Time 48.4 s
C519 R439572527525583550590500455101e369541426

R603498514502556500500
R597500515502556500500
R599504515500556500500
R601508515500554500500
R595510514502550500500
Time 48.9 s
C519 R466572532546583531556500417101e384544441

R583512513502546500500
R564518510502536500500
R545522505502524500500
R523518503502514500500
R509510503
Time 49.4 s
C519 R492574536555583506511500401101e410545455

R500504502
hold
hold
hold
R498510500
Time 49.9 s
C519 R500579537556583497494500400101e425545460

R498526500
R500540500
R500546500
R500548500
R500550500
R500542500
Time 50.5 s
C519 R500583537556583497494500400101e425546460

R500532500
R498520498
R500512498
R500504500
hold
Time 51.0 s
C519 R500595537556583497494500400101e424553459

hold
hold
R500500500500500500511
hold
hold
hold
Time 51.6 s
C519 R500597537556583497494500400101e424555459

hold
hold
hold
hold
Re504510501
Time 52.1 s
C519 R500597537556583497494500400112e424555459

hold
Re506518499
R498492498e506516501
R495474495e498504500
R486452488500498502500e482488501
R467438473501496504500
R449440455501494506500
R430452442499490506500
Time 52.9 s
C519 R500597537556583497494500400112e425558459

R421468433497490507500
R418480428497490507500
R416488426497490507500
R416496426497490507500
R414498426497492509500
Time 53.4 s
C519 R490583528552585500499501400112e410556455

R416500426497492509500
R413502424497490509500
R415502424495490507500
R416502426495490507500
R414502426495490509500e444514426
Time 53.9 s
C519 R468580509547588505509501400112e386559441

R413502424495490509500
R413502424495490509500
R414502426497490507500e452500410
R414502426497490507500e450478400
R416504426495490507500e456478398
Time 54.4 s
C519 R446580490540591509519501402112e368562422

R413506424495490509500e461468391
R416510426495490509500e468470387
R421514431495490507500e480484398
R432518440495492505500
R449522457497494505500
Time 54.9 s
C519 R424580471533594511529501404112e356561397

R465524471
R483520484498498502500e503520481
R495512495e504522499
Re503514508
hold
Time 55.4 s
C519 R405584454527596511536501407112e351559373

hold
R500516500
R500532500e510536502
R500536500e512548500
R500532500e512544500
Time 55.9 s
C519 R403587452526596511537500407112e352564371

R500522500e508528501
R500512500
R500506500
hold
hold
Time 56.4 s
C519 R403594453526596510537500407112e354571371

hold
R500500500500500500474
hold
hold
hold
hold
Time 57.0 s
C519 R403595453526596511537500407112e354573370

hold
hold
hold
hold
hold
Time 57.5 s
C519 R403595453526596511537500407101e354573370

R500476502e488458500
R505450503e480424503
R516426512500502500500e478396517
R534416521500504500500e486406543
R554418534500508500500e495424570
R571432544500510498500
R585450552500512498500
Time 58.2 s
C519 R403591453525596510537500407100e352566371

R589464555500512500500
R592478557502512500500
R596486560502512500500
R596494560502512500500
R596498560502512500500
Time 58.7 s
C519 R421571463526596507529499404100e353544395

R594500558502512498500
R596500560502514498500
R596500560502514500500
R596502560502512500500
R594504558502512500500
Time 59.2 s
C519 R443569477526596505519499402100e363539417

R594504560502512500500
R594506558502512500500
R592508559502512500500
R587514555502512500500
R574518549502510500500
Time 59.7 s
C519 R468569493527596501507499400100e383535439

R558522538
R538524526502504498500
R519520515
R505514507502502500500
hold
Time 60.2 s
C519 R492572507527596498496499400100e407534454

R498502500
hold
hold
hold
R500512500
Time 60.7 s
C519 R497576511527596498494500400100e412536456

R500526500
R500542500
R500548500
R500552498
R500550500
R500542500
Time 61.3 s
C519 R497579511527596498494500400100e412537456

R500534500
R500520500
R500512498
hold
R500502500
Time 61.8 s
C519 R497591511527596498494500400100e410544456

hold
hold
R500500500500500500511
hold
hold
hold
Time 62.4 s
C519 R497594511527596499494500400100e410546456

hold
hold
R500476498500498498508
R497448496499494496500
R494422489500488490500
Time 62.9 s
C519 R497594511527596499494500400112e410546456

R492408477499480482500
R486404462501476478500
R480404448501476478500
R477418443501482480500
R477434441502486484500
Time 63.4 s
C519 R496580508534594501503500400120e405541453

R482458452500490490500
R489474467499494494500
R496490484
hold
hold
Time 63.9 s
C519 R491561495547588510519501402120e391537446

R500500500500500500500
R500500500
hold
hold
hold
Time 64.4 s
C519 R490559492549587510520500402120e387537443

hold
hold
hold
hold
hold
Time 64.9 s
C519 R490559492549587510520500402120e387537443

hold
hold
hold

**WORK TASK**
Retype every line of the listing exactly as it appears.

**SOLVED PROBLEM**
Time 48.4 s
C519 R439572527525583550590500455101e369541426

R603498514502556500500
R597500515502556500500
R599504515500556500500
R601508515500554500500
R595510514502550500500
Time 48.9 s
C519 R466572532546583531556500417101e384544441

R583512513502546500500
R564518510502536500500
R545522505502524500500
R523518503502514500500
R509510503
Time 49.4 s
C519 R492574536555583506511500401101e410545455

R500504502
hold
hold
hold
R498510500
Time 49.9 s
C519 R500579537556583497494500400101e425545460

R498526500
R500540500
R500546500
R500548500
R500550500
R500542500
Time 50.5 s
C519 R500583537556583497494500400101e425546460

R500532500
R498520498
R500512498
R500504500
hold
Time 51.0 s
C519 R500595537556583497494500400101e424553459

hold
hold
R500500500500500500511
hold
hold
hold
Time 51.6 s
C519 R500597537556583497494500400101e424555459

hold
hold
hold
hold
Re504510501
Time 52.1 s
C519 R500597537556583497494500400112e424555459

hold
Re506518499
R498492498e506516501
R495474495e498504500
R486452488500498502500e482488501
R467438473501496504500
R449440455501494506500
R430452442499490506500
Time 52.9 s
C519 R500597537556583497494500400112e425558459

R421468433497490507500
R418480428497490507500
R416488426497490507500
R416496426497490507500
R414498426497492509500
Time 53.4 s
C519 R490583528552585500499501400112e410556455

R416500426497492509500
R413502424497490509500
R415502424495490507500
R416502426495490507500
R414502426495490509500e444514426
Time 53.9 s
C519 R468580509547588505509501400112e386559441

R413502424495490509500
R413502424495490509500
R414502426497490507500e452500410
R414502426497490507500e450478400
R416504426495490507500e456478398
Time 54.4 s
C519 R446580490540591509519501402112e368562422

R413506424495490509500e461468391
R416510426495490509500e468470387
R421514431495490507500e480484398
R432518440495492505500
R449522457497494505500
Time 54.9 s
C519 R424580471533594511529501404112e356561397

R465524471
R483520484498498502500e503520481
R495512495e504522499
Re503514508
hold
Time 55.4 s
C519 R405584454527596511536501407112e351559373

hold
R500516500
R500532500e510536502
R500536500e512548500
R500532500e512544500
Time 55.9 s
C519 R403587452526596511537500407112e352564371

R500522500e508528501
R500512500
R500506500
hold
hold
Time 56.4 s
C519 R403594453526596510537500407112e354571371

hold
R500500500500500500474
hold
hold
hold
hold
Time 57.0 s
C519 R403595453526596511537500407112e354573370

hold
hold
hold
hold
hold
Time 57.5 s
C519 R403595453526596511537500407101e354573370

R500476502e488458500
R505450503e480424503
R516426512500502500500e478396517
R534416521500504500500e486406543
R554418534500508500500e495424570
R571432544500510498500
R585450552500512498500
Time 58.2 s
C519 R403591453525596510537500407100e352566371

R589464555500512500500
R592478557502512500500
R596486560502512500500
R596494560502512500500
R596498560502512500500
Time 58.7 s
C519 R421571463526596507529499404100e353544395

R594500558502512498500
R596500560502514498500
R596500560502514500500
R596502560502512500500
R594504558502512500500
Time 59.2 s
C519 R443569477526596505519499402100e363539417

R594504560502512500500
R594506558502512500500
R592508559502512500500
R587514555502512500500
R574518549502510500500
Time 59.7 s
C519 R468569493527596501507499400100e383535439

R558522538
R538524526502504498500
R519520515
R505514507502502500500
hold
Time 60.2 s
C519 R492572507527596498496499400100e407534454

R498502500
hold
hold
hold
R500512500
Time 60.7 s
C519 R497576511527596498494500400100e412536456

R500526500
R500542500
R500548500
R500552498
R500550500
R500542500
Time 61.3 s
C519 R497579511527596498494500400100e412537456

R500534500
R500520500
R500512498
hold
R500502500
Time 61.8 s
C519 R497591511527596498494500400100e410544456

hold
hold
R500500500500500500511
hold
hold
hold
Time 62.4 s
C519 R497594511527596499494500400100e410546456

hold
hold
R500476498500498498508
R497448496499494496500
R494422489500488490500
Time 62.9 s
C519 R497594511527596499494500400112e410546456

R492408477499480482500
R486404462501476478500
R480404448501476478500
R477418443501482480500
R477434441502486484500
Time 63.4 s
C519 R496580508534594501503500400120e405541453

R482458452500490490500
R489474467499494494500
R496490484
hold
hold
Time 63.9 s
C519 R491561495547588510519501402120e391537446

R500500500500500500500
R500500500
hold
hold
hold
Time 64.4 s
C519 R490559492549587510520500402120e387537443

hold
hold
hold
hold
hold
Time 64.9 s
C519 R490559492549587510520500402120e387537443

hold
hold
hold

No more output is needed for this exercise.